Spiritual Agoraphobia

Spiritual Agoraphobia November 14, 2011

In my Sunday school class yesterday, we found ourselves talking about Paul’s at times universalist-sounding language in Romans, and how it relates to traditional Christian ideas about salvation, punishment and afterlife.

I shared my own thought that it is hard to believe that Paul, having worked in the first part of his letter to demolish traditional boundaries such as those between Jews and Gentiles, he was now simply replacing them with others, Christian vs. non-Christian for instance.

It seems that Paul’s message about the boundaries between Jews and Gentiles not corresponding to the boundaries between righteous and unrighteous challenges any attempt to define a group as “the people of God” in a rigid and exclusivist sense.

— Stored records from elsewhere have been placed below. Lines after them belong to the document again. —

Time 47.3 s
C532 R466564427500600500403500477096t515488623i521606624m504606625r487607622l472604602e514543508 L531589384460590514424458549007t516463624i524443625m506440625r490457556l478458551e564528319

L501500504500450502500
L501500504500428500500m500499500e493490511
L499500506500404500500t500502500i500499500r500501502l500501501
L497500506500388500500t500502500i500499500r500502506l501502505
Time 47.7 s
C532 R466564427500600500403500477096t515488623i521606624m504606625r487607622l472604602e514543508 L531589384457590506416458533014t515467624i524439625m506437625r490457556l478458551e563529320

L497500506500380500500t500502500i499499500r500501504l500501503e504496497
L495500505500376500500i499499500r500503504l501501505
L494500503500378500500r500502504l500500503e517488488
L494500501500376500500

The message of the letter is perhaps better understood as arguing against the attempt to draw such boundaries at all as human beings, since we lack a “God’s-eye perspective,” as the Bible often helpfully reminds us. Ironically, despite the Bible’s warnings along these lines, many fundamentalists mistakenly think that, because they have the Bible, they do have God’s own perspective on matters. Talk about missing the point!

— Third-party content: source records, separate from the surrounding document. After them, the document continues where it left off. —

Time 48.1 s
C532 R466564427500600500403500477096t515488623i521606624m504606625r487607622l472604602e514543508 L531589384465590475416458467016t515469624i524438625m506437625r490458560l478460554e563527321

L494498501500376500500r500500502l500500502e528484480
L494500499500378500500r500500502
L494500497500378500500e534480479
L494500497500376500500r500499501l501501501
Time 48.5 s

In the discussion in my Sunday school class we also discussed our human penchant for making walls and delineating boundaries. It is comforting. We like having a sharp line between our property and our neighbor’s, between our beliefs and those of others. But when a ball flies over a fence into the neighbor’s yard, or some Christians discover that they have things in common with some Muslims or some Atheists that they disagree with other Christians about, we are forced to realize that the boundaries are not absolute by any means, and sometimes divide us from people with whom we might otherwise find ourselves united.

Agoraphobia is the fear of wide open spaces. Might it be appropriate to talk about the impulse towards fundamentalism as merely the flip side of a kind of “spiritual agoraphobia,” which inclines all of us at times to seek the comfort of walls and borders, however artificially-constructed or inappropriately placed.

What do others think? Is Paul in Romans trying to push his fellow Jews into a wider space in which they can interact with Gentiles and discover that they have more in common with some of them than they would with some of their fellow Israelites? Or is he simply replacing one sort of comforting boundary with another? Either way, one can pick up on Paul’s principles and apply them to the exclusivism of Christians in much the same way that his letter aimed to challenge Jewish exclusivism in his own time.